Guest post by Martin Stránský, Research Scientist at GoodAI Recent progress in artificial intelligence, especially in the area of deep learning, has been breath-taking. This is very encouraging for anyone interested in the field, yet the true progress towards human-level artificial intelligence is much harder to evaluate. The evaluation of artificial intelligence is a very difficult problem for a number of reasons. For example, the lack of consensus on the basic desiderata necessary for intelligent machines is one of the primary barriers to the development of unified approaches towards comparing different agents. Despite a number of researchers specifically focusing on this topic (e.g. José Hernández-Orallo or Kristinn R. Thórisson to name a few), the area would benefit from more attention from the AI community. Methods for evaluating AI are important tools that help to assess the progress of already built agents. The comparison and evaluation of roadmaps and approaches towards building such agents is however less explored. Such comparison is potentially even harder, due to the vagueness and limited formal definitions within such forward-looking plans. Nevertheless, we believe that in order to steer towards promising areas of research and to identify potential dead-ends, we need to be able to meaningfully compare existing roadmaps. Such comparison requires the creation of a framework that defines processes on how to acquire important and comparable information from existing documents outlining their respective roadmaps. Without such a unified framework, each roadmap might not only differ in its target (e.g. general AI, human-level AI, conversational AI, etc…) but also in its approaches towards achieving that goal that might be impossible to compare and contrast. This post offers a glimpse of how we, at GoodAI, are starting to look at this problem internally (comparing the progress of our three architecture teams), and how this might scale to comparisons across the wider community. This is still very much a work-in-progress, but we believe it might be beneficial to share these initial thoughts with the community, to start the discussion about, what we believe, is an important topic.
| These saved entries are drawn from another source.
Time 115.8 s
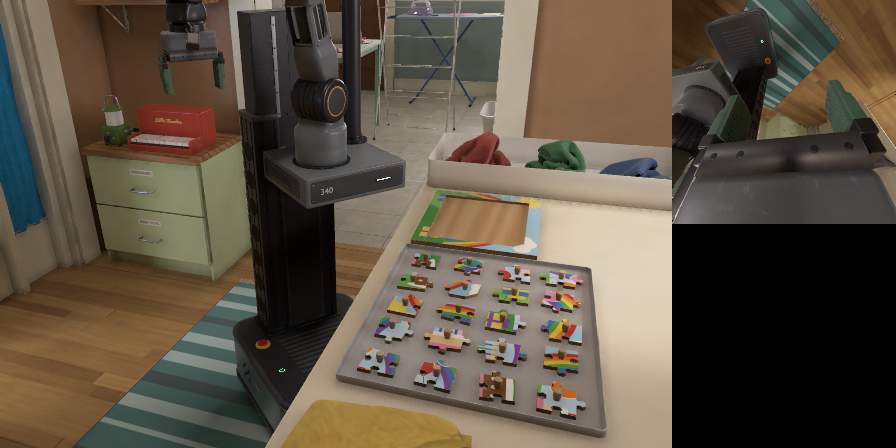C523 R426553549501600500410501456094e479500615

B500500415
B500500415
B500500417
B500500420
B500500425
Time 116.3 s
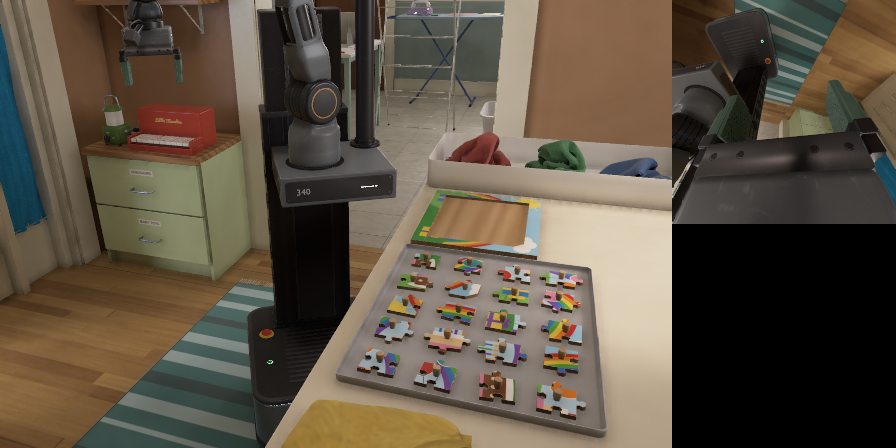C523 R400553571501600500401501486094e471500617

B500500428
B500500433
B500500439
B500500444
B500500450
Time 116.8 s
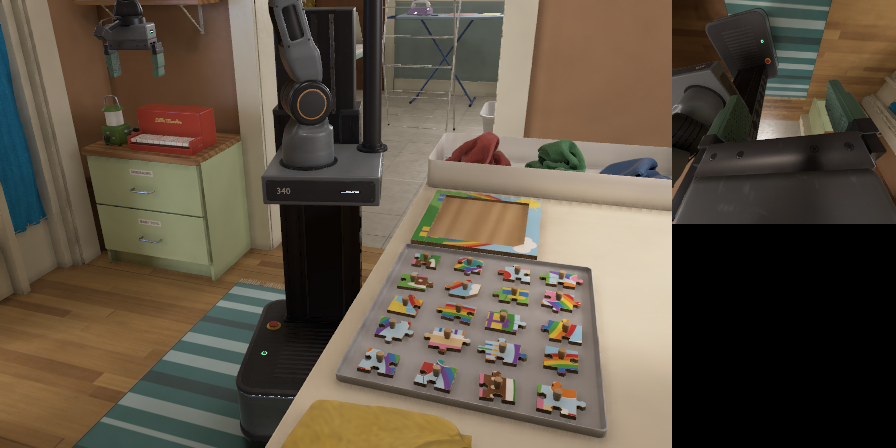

OverviewIn the first part of this article, a comparison of three GoodAI architecture development roadmaps is presented and a technique for comparing them is discussed. The main purpose is to estimate the potential and completeness of plans for every architecture to be able to direct our effort to the most promising one. To manage adding roadmaps from other teams we have developed a general plan of human-level AI development called a meta-roadmap. This meta-roadmap consists of 10 steps which must be passed in order to reach an ‘ultimate’ target. We hope that most of the potentially disparate plans solve one or more problems identified in the meta-roadmap. Next, we tried to compare our approaches with that of Mikolov et. al by assigning the current documents and open tasks to problems in the meta-roadmap. We found that useful, as it showed us what is comparable and that different techniques of comparison are needed for every problem.
Architecture development plans comparisonThree teams from GoodAI have been working on their architectures for a few months. Now we need a method to measure the potential of the architectures to be able to, for example, direct our effort more efficiently by allocating more resources to the team with the highest potential. We know that determining which way is the most promising based on the current state is still not possible, so we asked the teams working on unfinished architectures to create plans for future development, i.e. to create their roadmaps. Based on the provided responses, we have iteratively unified requirements for those plans. After numerous discussions, we came up with the following structure:
- A Unit of a plan is called a milestone and describes some piece of work on a part of the architecture (e.g. a new module, a different structure, an improvement of a module by adding functionality, tuning parameters etc.)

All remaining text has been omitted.